Como a relação com os animais influenciou a sua vida

Frida adorava decorar a sua casa com muitas flores e plantas diversas. Gostava ainda mais de animar esse belo quadro vivo com seus animaizinhos de estimação. Bonito, o papagaio, era o seu preferido e se aninhava sob as cobertas quando a artista deitava-se para relaxar.

Veja como a relação com animais influenciou a vida de Frida Kahlo

Era a alegria dos convidados de Frida e jogava-lhes beijos enquanto do lado de fora, outro papagaio que bebia cerveja e tequila, gritava "¡No me pasa la cruda!" (essa minha ressaca não passa!).

Um dos passatempo preferidos de Frida era sentar-se ao sol no pátio ouvindo o canto dos pássaros e brincando com os seus "xolos". A artista não deixava de estender as mãos até o poleiro das pombas nem de dar atenção para Gertrude "Caca Blanca" ou seu casal de perus cinzentos.

É impossível não pensar em como essa relação com os animais influenciou não só a sua vida como o seu trabalho. A escritora Monica Brown, que escreveu um livro sobre Frida e seus animaizinhos, retrata Frida colorida como o seu papagaio e independente como o seu gato.

No quadro Autorretrato com macaco, de 1945, Frida retrata o macaquinho pequeno, magro e peludo, como ela própria. É como se fosse um pequeno alter ego seu, que a confronta e ao mesmo tempo cuida dela.

No quadro Autorretrato com macaco, de 1945, Frida retrata o macaquinho pequeno, magro e peludo, como ela própria.

No período em que pintou O veado ferido, ela fez um desenho em seu diário inspirado em Granizo, seu veado de estimação. No quadro, Frida retrata-se como um híbrido animal e humano.

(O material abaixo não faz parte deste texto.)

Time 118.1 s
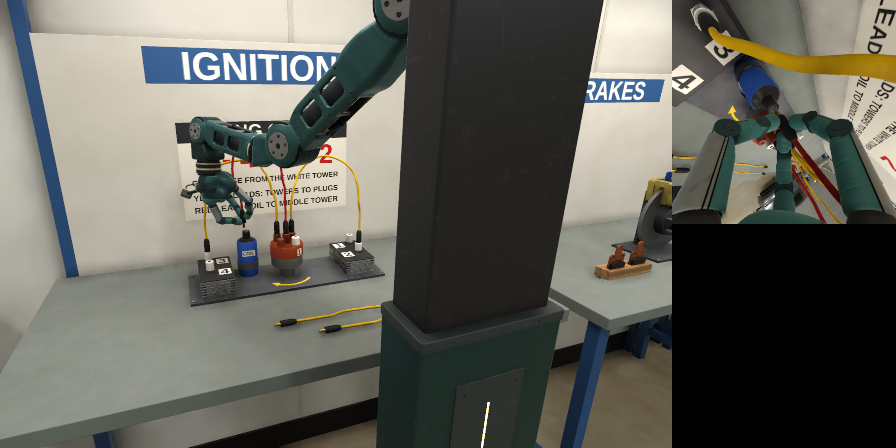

É como se a artista e seus animais de estimação fossem uma coisa só. Ou ela enxergasse muito de si em cada um deles. Muitos outros quadros seus referem-se a animais, principalmente os que ela compartilhou parte de sua vida.

No ano de 2015, o Jardim Botânico de Nova Iorque decidiu montar uma exposição intitulada "Frida Kahlo: art, garden, life", que mostrava a conexão entre Frida, a natureza e os animais.

Todo esse amor de Frida pela natureza e pelos animais é desconhecido por grande parte de seus fãs. Mas assim como ela usou a pintura para dar significado à sua vida, ela depositou em seus animais de estimação o amor que teria dado a seus filhos, caso os tivesse.